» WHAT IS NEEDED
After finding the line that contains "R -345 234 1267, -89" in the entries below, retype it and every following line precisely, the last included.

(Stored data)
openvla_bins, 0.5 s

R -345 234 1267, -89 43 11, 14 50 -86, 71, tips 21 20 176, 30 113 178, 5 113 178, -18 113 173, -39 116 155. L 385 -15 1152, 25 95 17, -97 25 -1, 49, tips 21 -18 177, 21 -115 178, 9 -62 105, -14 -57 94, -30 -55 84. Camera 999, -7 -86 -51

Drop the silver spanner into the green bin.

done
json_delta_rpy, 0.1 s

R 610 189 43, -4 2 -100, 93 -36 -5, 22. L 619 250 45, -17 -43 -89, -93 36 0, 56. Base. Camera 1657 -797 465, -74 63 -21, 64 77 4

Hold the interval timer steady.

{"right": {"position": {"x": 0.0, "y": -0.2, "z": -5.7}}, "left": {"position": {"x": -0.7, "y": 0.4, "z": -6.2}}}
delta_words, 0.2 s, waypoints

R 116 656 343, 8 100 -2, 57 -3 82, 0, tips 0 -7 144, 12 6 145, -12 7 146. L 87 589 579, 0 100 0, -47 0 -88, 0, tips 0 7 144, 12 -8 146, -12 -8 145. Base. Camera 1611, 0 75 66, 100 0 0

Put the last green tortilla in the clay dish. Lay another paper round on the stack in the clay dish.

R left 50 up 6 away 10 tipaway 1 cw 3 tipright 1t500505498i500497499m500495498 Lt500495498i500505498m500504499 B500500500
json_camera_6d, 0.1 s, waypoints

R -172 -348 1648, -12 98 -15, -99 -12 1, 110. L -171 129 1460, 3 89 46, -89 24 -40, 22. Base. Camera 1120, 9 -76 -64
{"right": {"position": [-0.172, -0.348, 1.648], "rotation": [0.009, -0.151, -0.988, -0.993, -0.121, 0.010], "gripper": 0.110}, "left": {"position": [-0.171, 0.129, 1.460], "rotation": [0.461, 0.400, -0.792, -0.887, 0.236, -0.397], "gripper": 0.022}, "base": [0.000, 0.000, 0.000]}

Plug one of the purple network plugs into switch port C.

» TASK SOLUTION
R -345 234 1267, -89 43 11, 14 50 -86, 71, tips 21 20 176, 30 113 178, 5 113 178, -18 113 173, -39 116 155. L 385 -15 1152, 25 95 17, -97 25 -1, 49, tips 21 -18 177, 21 -115 178, 9 -62 105, -14 -57 94, -30 -55 84. Camera 999, -7 -86 -51

Drop the silver spanner into the green bin.

done
json_delta_rpy, 0.1 s

R 610 189 43, -4 2 -100, 93 -36 -5, 22. L 619 250 45, -17 -43 -89, -93 36 0, 56. Base. Camera 1657 -797 465, -74 63 -21, 64 77 4

Hold the interval timer steady.

{"right": {"position": {"x": 0.0, "y": -0.2, "z": -5.7}}, "left": {"position": {"x": -0.7, "y": 0.4, "z": -6.2}}}
delta_words, 0.2 s, waypoints

R 116 656 343, 8 100 -2, 57 -3 82, 0, tips 0 -7 144, 12 6 145, -12 7 146. L 87 589 579, 0 100 0, -47 0 -88, 0, tips 0 7 144, 12 -8 146, -12 -8 145. Base. Camera 1611, 0 75 66, 100 0 0

Put the last green tortilla in the clay dish. Lay another paper round on the stack in the clay dish.

R left 50 up 6 away 10 tipaway 1 cw 3 tipright 1t500505498i500497499m500495498 Lt500495498i500505498m500504499 B500500500
json_camera_6d, 0.1 s, waypoints

R -172 -348 1648, -12 98 -15, -99 -12 1, 110. L -171 129 1460, 3 89 46, -89 24 -40, 22. Base. Camera 1120, 9 -76 -64
{"right": {"position": [-0.172, -0.348, 1.648], "rotation": [0.009, -0.151, -0.988, -0.993, -0.121, 0.010], "gripper": 0.110}, "left": {"position": [-0.171, 0.129, 1.460], "rotation": [0.461, 0.400, -0.792, -0.887, 0.236, -0.397], "gripper": 0.022}, "base": [0.000, 0.000, 0.000]}

Plug one of the purple network plugs into switch port C.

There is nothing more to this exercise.